Earlier, the National Human Rights Commission said infected people are deprived of their right to health in Nepal hospitals. A statement by the NHRC pointed out that some private hospitals are refusing treatment to COVID-19 infected patients while others are charging exorbitantly.

“The hospitals are overwhelmed with the increasing cases of infections, the patients are compelled to receive the treatments in the lobby and yards in the lack of beds and the hospitals are running through the shortage of oxygen,” the statement read.

Government officials have raised calls for emergency supply of therapeutic drugs such as Remdesivir, oxygen tubes, PPEs, ventilators, among other critical medical care facilities.

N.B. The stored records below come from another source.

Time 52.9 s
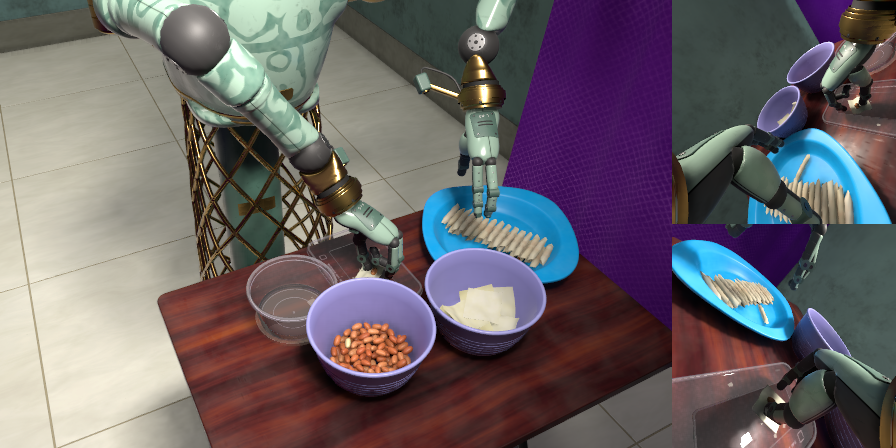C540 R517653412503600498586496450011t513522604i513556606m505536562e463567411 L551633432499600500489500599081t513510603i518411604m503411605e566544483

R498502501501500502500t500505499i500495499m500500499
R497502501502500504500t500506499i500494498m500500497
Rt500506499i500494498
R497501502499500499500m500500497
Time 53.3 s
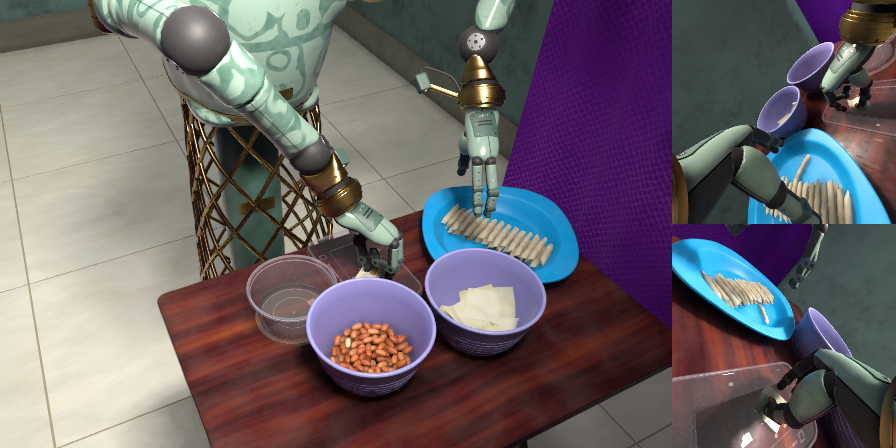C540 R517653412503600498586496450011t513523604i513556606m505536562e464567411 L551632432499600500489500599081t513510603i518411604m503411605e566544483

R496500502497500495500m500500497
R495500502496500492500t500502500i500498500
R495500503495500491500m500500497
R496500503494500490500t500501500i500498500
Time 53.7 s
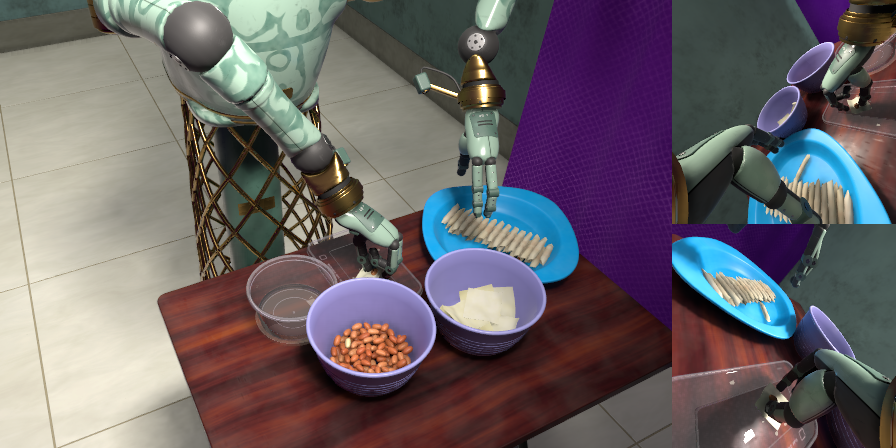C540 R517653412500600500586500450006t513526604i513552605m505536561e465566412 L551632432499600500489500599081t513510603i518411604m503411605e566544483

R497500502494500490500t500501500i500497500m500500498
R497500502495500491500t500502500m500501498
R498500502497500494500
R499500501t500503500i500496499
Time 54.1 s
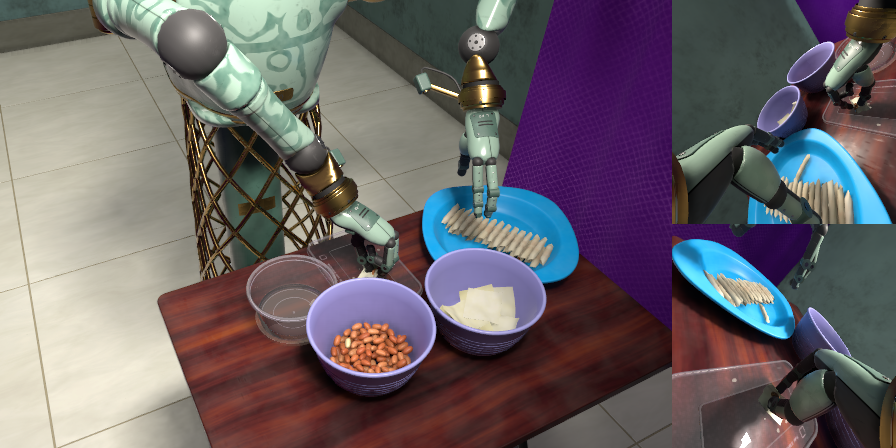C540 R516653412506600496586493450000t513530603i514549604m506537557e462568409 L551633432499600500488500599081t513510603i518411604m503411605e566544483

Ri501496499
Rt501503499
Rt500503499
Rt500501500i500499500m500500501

HRW stressed the need for the Nepali government and donor countries like the US, the EU and UK to ensure equitable availability of life-saving oxygen equipment and vaccines to “avert terrible disaster”.

In an opinion piece titled “Nepal is being overwhelmed by Covid. We need help” in The Guardian newspaper on May 10, Nepal’s Prime Minister KP Sharma Oli reached out to the international community for help and support in the fight against the pandemic.”

“Nepal’s history is one of hardship and struggle, yet this pandemic is pushing even us to our limits,” Oli wrote.

Meanwhile, as COVID-19 cases continue to rise across the country, the Nepali government on Tuesday extended lockdown in the capital of Kathmandu and other districts until May 27.